Ok, so here's my dilemma. How in the hell do you target signals on a planet so that you can drop down near them?? According to the info panel there are 2 notable "geological" signals on the planet (technically, it's a moon actually). According the report after probing the surface, there are geysers on this moon, but when I go to the left navigation panel, the only item I can target on this rock is a distress beacon?? How do you locate these signals?? My current approach of just dropping in and hoping to get lucky is only managing to waste valuable SRV fuel. I'm at 50% and dropping with each futile attempt - I only need some Phosphorus to refuel, the Sulfer I have. . . This is in Odyssey BTW. Any and all suggestions are welcome.
 
Geo signals are not in one place anymore. You can find them on most of the planets surface. The colored places on the planet (when using the probes) contain the geologicals
 
Geo signals are not in one place anymore. You can find them on most of the planets surface. The colored places on the planet (when using the probes) contain the geologicals
If that's true (and I'm not doubting you), then these items are very sparsely populated! According to the color map, they cover 90% of the surface. Drop down in the middle of one of these areas and you can drive around for miles and nothing of value shows on the scanner. . . I even pop up with the free camera from time to time to see what I can see.

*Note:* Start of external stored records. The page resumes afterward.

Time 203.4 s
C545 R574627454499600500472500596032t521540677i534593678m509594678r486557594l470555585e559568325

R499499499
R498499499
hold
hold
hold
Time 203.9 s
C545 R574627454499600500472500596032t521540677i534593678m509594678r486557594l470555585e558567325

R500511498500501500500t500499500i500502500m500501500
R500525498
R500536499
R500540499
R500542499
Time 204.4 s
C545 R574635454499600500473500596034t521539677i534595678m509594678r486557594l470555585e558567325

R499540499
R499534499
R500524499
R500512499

I'm beginning to think that for explorers, the sole purpose of the SRV is simply to look for materials so that you can actually use the SRV! I.E. basically pointless. . . Leave the damned thing at a space port, and suddenly your exploration travels become less bothersome and with less mass to haul around!!

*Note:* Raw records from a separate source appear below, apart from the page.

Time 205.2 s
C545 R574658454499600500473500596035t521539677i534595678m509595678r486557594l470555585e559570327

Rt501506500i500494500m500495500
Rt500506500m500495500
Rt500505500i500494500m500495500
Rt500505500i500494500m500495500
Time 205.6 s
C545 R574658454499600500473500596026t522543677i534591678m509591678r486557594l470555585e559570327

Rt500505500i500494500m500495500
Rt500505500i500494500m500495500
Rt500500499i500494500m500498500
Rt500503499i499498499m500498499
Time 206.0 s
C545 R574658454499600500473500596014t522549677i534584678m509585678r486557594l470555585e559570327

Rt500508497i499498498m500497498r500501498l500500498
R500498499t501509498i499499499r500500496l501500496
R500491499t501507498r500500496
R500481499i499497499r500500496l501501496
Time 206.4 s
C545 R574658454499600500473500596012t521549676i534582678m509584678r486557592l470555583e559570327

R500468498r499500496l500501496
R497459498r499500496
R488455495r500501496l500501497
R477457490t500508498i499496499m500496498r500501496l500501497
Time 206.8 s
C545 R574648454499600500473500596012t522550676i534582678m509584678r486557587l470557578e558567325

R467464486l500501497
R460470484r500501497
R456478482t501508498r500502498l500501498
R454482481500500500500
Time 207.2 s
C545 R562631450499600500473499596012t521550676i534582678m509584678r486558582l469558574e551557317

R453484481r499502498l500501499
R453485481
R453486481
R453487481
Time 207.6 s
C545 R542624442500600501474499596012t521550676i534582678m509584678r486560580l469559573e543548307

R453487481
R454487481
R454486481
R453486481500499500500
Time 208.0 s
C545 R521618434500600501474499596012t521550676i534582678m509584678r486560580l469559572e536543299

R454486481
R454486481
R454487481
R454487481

Probe a planet, maybe land and walk around a bit just to say you did, then move on.
 
If that's true (and I'm not doubting you), then these items are very sparsely populated! According to the color map, they cover 90% of the surface. Drop down in the middle of one of these areas and you can drive around for miles and nothing of value shows on the scanner. . . I even pop up with the free camera from time to time to see what I can see.

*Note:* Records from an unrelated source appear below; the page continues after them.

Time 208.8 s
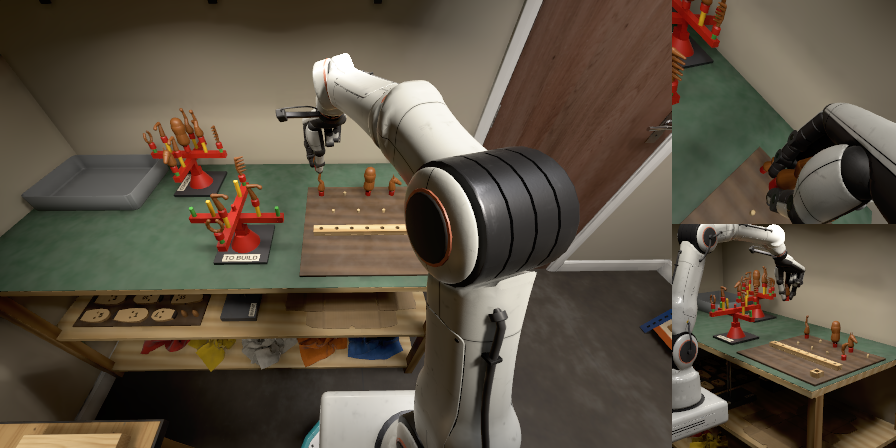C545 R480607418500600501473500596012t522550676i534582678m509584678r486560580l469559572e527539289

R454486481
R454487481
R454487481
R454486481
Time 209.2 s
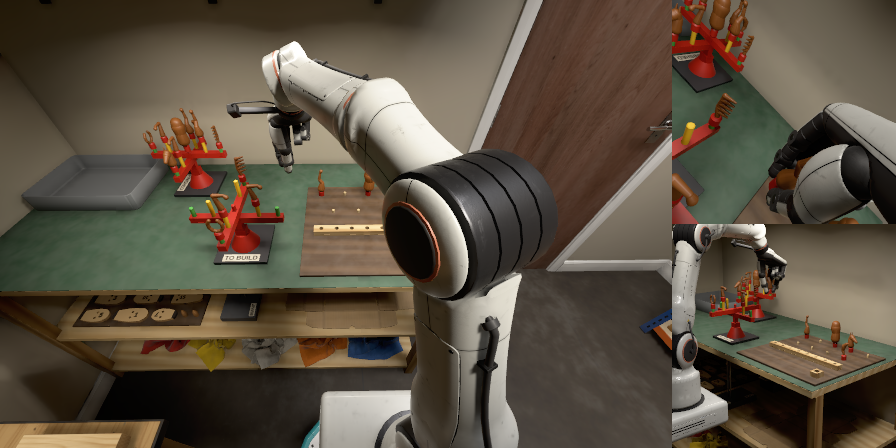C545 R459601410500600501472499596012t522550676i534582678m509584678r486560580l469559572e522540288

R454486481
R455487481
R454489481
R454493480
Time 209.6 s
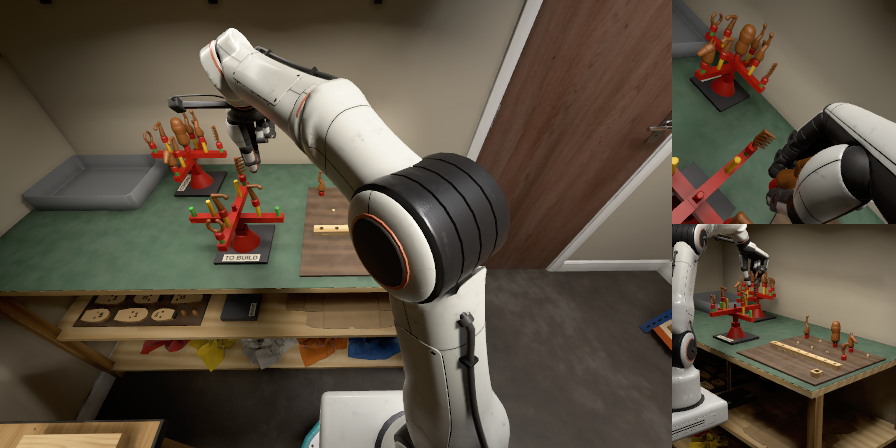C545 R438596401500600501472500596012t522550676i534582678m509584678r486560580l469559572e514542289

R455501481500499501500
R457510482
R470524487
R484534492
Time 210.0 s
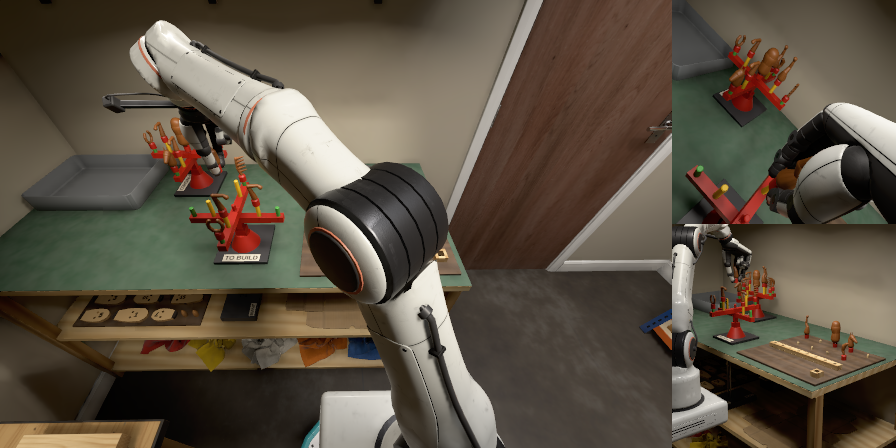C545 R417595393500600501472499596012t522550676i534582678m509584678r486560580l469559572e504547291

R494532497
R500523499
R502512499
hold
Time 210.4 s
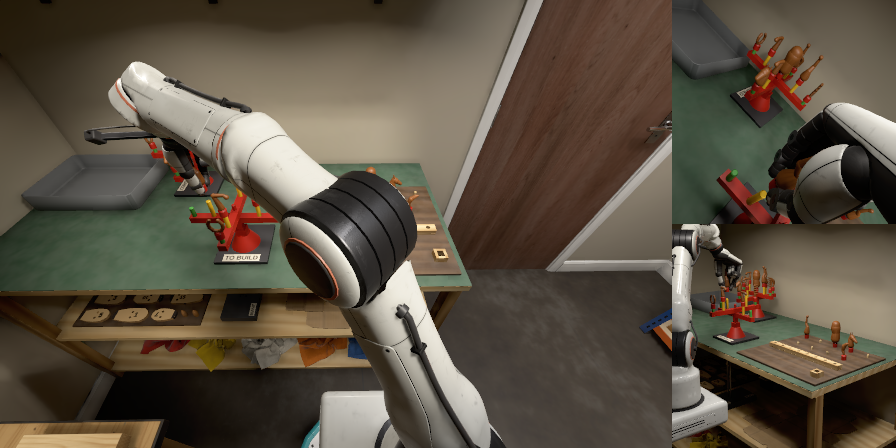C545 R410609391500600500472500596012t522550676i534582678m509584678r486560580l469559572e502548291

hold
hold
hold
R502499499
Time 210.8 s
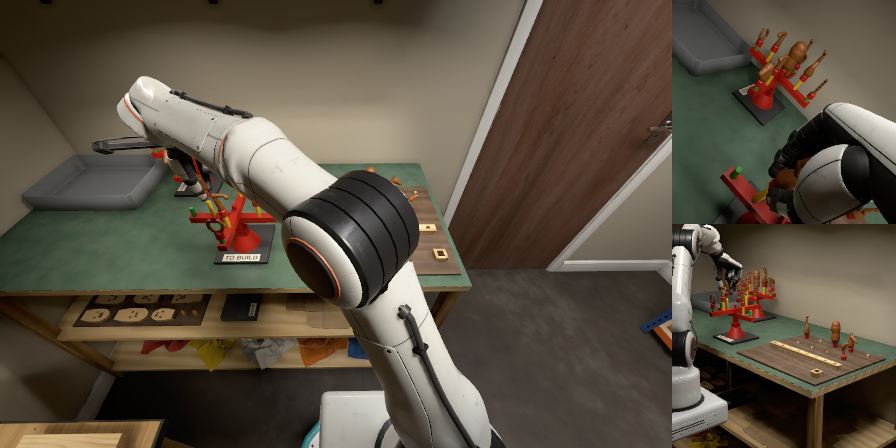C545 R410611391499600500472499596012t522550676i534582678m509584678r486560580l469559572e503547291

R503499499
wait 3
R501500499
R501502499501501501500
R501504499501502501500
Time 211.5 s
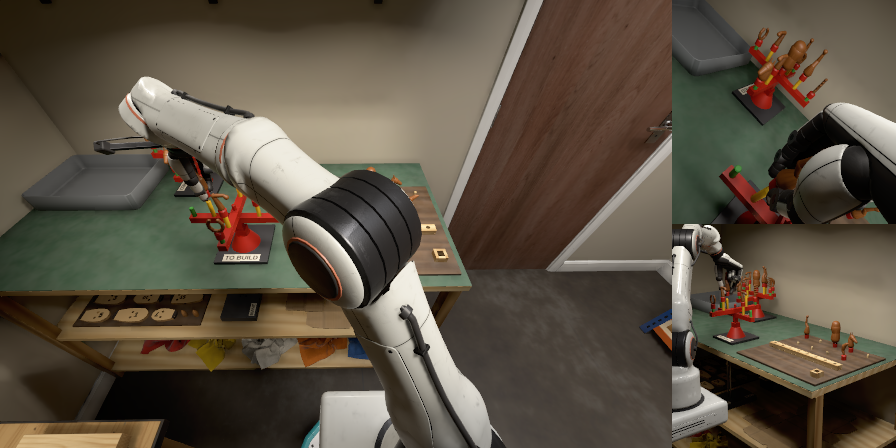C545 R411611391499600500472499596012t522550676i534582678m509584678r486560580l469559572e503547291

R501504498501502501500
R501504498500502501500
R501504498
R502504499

I'm beginning to think that for explorers, the sole purpose of the SRV is simply to look for materials so that you can actually use the SRV! I.E. basically pointless. . . Leave the damned thing at a space port, and suddenly your exploration travels become less bothersome and with less mass to haul around!!

Probe a planet, maybe land and walk around a bit just to say you did, then move on.
After reaching the surface in one of the areas that should have what you are looking for I find the best way to find things like geysers and fumaroles etc is by flying low over the surface in my ship at a speed that lets all the rocks etc spawn before you have past them*, if I don't see anything after a Km or so I will stop and do a 30 turn to look all round. Remember to keep an ear on the game audio as many of these geological features are quite loud.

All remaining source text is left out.